The Offer
- Buy $50 in qualifying gift cards and get a free $10 H-E-B Gift Card. Qualifying gift cards are:
- Lowe’s
- Home Depot
- Bass Pro
The Fine Print
- Limit one original coupon per qualifying item while supplies last
- May not be duplicated or combined with another offer
- Not valid for online purchases
- We reserve the right to limit quanities purchased on this copon.
- Valid until July 10th, 2018
Our Verdict
Lowe’s & Home Depot will be useful for some readers.  Definitely not as good as the 20% off deal they had previously on more useful gift cards either.
Chase referred to this store as H.E.Butt on their list of 2018-Q2 groceries for CF.

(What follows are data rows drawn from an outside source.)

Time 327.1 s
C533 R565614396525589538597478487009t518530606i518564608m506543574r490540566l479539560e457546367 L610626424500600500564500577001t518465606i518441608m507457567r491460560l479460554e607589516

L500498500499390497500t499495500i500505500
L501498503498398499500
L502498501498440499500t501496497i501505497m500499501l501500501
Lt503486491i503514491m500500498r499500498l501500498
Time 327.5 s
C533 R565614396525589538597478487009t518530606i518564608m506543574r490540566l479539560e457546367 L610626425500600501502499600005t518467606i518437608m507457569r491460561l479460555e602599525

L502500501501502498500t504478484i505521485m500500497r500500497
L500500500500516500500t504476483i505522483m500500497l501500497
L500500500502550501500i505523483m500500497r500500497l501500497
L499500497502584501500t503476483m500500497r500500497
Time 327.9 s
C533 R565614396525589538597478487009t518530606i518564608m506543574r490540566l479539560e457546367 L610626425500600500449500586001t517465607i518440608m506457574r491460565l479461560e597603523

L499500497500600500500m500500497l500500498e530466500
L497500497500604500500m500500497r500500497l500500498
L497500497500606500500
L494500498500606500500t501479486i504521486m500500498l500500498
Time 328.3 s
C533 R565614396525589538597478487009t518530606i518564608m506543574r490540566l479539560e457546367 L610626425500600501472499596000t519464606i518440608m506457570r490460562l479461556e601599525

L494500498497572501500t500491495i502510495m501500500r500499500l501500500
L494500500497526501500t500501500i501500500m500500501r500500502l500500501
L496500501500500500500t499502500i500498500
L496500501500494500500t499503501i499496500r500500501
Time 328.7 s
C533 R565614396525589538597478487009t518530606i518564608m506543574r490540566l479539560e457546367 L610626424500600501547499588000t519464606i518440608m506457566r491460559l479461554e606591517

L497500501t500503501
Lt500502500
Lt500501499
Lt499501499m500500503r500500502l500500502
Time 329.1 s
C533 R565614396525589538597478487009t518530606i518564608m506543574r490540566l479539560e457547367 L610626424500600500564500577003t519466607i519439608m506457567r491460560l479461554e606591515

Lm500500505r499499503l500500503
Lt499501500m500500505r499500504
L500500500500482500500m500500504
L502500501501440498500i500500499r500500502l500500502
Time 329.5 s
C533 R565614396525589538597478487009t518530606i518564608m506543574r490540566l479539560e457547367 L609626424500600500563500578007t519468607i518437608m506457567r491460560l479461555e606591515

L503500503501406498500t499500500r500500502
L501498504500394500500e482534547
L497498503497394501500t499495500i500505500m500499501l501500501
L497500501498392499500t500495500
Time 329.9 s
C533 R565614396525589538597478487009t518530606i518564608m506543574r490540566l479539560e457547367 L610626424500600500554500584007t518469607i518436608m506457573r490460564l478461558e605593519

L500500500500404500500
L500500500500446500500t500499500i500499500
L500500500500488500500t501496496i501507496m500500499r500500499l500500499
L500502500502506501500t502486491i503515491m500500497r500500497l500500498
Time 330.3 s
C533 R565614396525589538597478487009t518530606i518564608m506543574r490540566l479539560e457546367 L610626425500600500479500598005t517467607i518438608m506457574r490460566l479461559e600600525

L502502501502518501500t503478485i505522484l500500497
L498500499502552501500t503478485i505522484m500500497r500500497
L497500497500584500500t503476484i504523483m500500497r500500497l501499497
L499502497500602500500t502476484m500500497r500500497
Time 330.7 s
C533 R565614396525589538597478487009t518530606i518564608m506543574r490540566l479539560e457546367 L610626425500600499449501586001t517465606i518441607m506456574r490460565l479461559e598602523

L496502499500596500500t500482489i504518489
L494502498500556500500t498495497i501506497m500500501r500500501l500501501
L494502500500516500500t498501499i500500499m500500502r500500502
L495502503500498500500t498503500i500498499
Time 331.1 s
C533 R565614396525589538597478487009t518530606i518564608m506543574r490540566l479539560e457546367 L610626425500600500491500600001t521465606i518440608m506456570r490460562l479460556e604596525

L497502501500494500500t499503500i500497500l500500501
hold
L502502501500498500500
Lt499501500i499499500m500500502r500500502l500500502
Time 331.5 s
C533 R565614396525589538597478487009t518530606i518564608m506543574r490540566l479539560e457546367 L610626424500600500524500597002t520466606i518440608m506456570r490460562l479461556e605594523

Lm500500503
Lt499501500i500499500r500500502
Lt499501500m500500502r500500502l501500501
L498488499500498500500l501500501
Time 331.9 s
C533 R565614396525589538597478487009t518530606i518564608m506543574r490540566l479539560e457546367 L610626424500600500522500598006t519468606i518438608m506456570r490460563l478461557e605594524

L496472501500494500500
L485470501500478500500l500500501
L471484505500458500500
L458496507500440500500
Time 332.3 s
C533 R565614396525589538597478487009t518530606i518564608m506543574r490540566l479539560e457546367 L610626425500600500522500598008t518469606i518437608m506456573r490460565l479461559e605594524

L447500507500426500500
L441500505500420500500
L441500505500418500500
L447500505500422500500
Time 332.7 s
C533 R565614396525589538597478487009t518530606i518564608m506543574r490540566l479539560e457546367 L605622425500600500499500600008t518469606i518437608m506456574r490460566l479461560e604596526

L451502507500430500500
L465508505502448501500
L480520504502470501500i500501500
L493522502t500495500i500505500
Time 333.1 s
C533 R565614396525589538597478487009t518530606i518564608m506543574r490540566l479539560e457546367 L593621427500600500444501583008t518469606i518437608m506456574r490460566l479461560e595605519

That was the name of the founder and is still the formal name of the company. https://www.forbes.com/companies/he-butt-grocery/ I’m sure the family has been the ‘butt’ of many jokes. 😉
Yup, extremely weird. First time that this has happened and I frequent HEB
Why even have the coupon then?
Chuck – It sounds like the intention was for the coupon to work, and when it came out Day 1 something wasn’t coded correctly and didn’t work.
A cashier can manually adjust it, but any manual adjustment over 9.99 discount requires a manager override. This takes a decent amount of time (and I can personally say annoyed the women behind me greatly).
The in store signage lists other brands as well, but the paper coupons just show those 3. I’m guessing SKUs got misconfigured, possibly as a result of them tweaking what gift cards were included. Based on how wide speaks the coupons have been pulled it seems to have been a corporate decision.
DP: Coupons are not working in any HEB stores.
That’s odd, any chance of manual $10 discount instead?
I visited three different stores and had three different experiences. In one of the stores, I didn’t find this coupon at all. Instead, I saw a Buy $50 Uber gift card, get free $10 H-E-B gift card. In another store, this Bass Pro/Lowes/Home Depot coupon was present, but it required manual entry and manager override (which is typical at that location for discounted items that are reduced for quick sale). The third store had the coupon, and it worked without manual entry or manager override. It simply scanned for $10 off.
Interesting, thanks. What other differences with those stores might explain the different experiences? Different dates, different towns, different store sizes/ages, etc? (E.g. I have some smaller old HEBs, some newer larger but not ‘Plus’ HEBs, and some HEB Plus.)
Each of the stores are in different towns. I am kind of guessing on age, but I’d rank them from oldest to youngest in the same order as the coupons were accepted. The oldest store didn’t have the coupon. The middle store required manual value entry and manager override. The youngest store automatically accepted the coupon and applied the proper discount upon scanning.